Kawasaki takes a trip down memory lane with Z1 900 documentary
From March 13-15, 1973, Kawasaki ran its Z1 900 down the banked track at Daytona International Speedway to prove the new model’s performance and durability. Developing 81 horsepower and 54.2 lb-ft of torque, the grandfather of all Zs had the first part covered. However, Team Green billed the Z1 as a “touring” bike, so the air-cooled, DOHC, 903cc inline-four didn’t just need to be powerful, it also needed to go the distance.
To illustrate the sporty and sensible sides of the Z, the manufacturer turned to Yoshimura to prepare three race-ready units and Canadian driver Yvon Duhamel to lead the charge. As all attempts at speed and endurance go, not everything went to plan, but the team achieved complete success despite the odds.
During the 1973 24-hour world record at Daytona, the Z1 900 set a new AMA closed-course lap record of 160.199 mph. The team also broke world records with a 10 kilometer (6.2 mile) absolute speed of 150.845 mph and a 100 kilometer (62.1 mile) speed record of 141.439 mph.
In all, the Z set 52 world and US records, breaking all US speed records from 300 to 2,500 miles and all speed records from 2 to 24 hours. Of course, the one that mattered most, the 24-hour world speed endurance record, proved the Z1 could go faster, farther and longer with a total of 2,630.4 miles at 109.602 mph.
Some may dismiss record racing as a product of their time, but some manufacturers still hang their hats on endurance. As Kawasaki celebrates 50 years of the Z-series, the vintage documentary puts the historic lineup into perspective.
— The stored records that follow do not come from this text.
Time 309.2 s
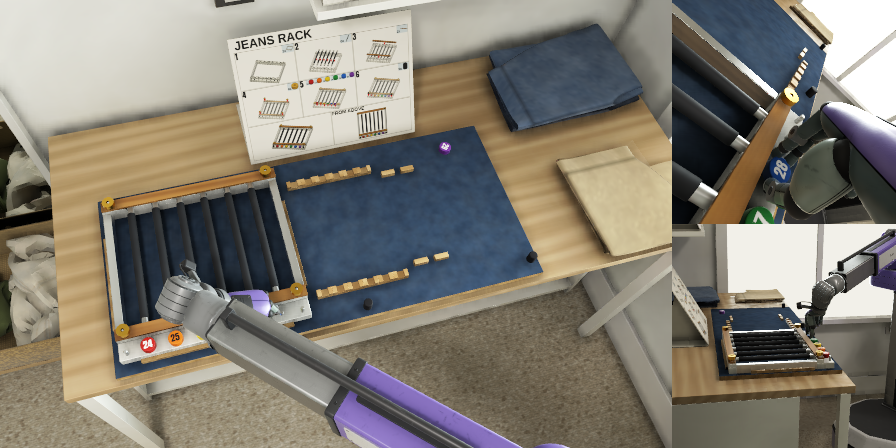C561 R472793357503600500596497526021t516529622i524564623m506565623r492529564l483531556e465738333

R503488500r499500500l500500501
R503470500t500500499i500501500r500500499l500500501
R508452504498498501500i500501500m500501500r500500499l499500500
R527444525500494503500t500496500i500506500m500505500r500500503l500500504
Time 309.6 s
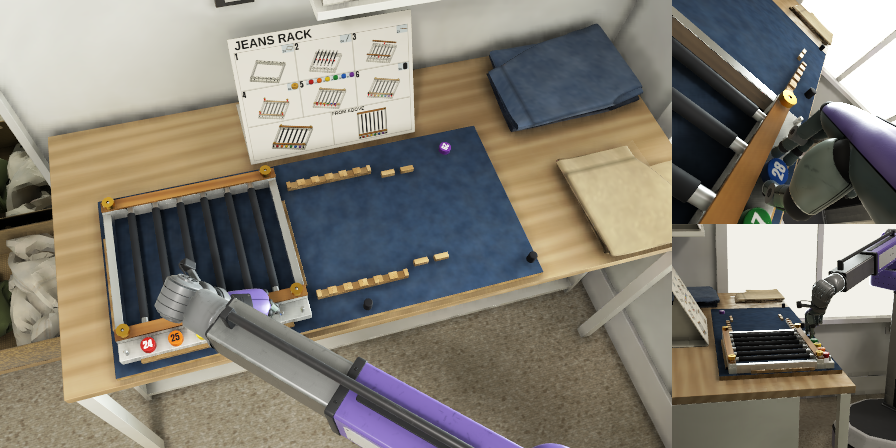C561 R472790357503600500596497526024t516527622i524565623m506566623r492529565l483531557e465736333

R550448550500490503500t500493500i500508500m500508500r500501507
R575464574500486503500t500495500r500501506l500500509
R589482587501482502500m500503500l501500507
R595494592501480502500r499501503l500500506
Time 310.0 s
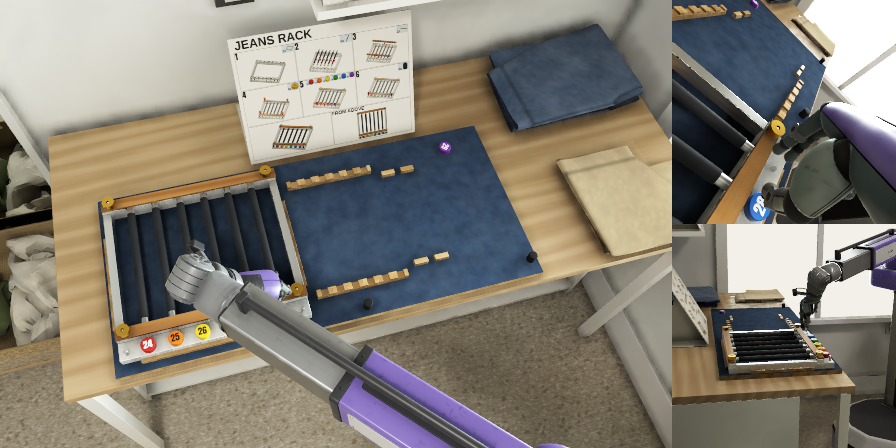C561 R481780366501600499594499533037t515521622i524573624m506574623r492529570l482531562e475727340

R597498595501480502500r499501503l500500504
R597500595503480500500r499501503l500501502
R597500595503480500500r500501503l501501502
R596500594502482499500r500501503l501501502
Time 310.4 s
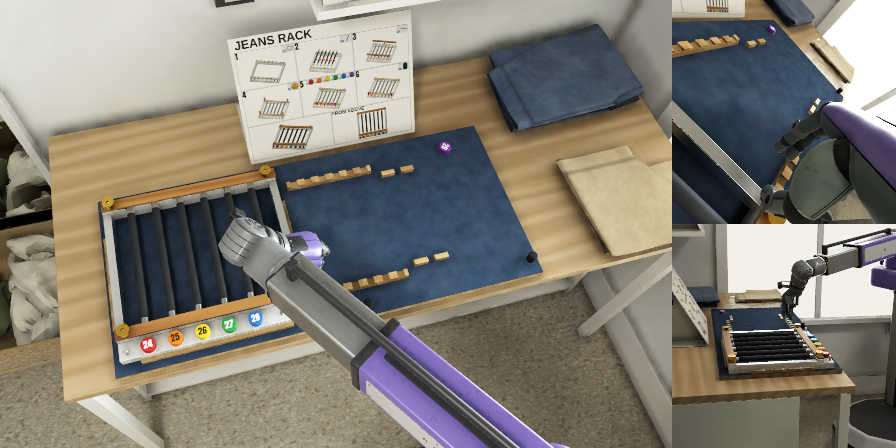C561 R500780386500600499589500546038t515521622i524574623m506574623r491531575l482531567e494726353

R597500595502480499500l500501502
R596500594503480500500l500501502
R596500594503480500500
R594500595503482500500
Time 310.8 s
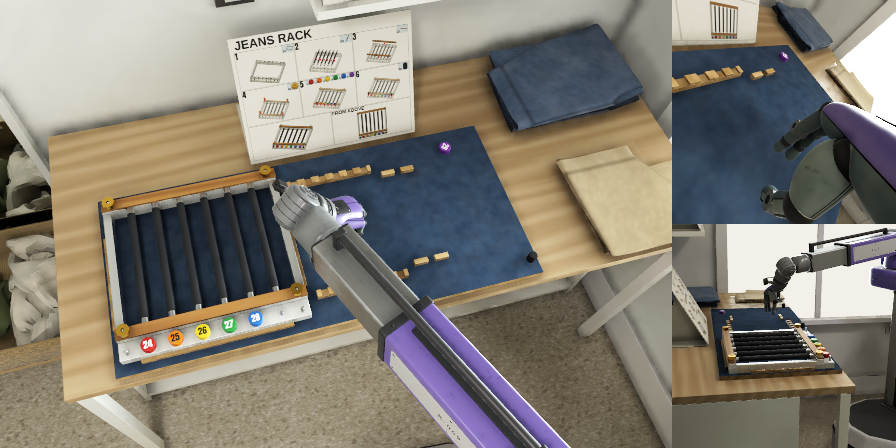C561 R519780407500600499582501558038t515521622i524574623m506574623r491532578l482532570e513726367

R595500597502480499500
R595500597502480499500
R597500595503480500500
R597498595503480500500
Today, the Z1-based neo-retro, the Z900RS, generates over 100 horsepower and backs it up with 72.3 lb-ft of torque. The Z line has come a long way in those 50 years, but that hasn’t stopped Kawasaki from honoring the impact of the Z1 900 with a limited 50th Anniversary Z900RS version. The Z1 will always be a legend, and Kawasaki is ensuring that this legacy lives on for another half century.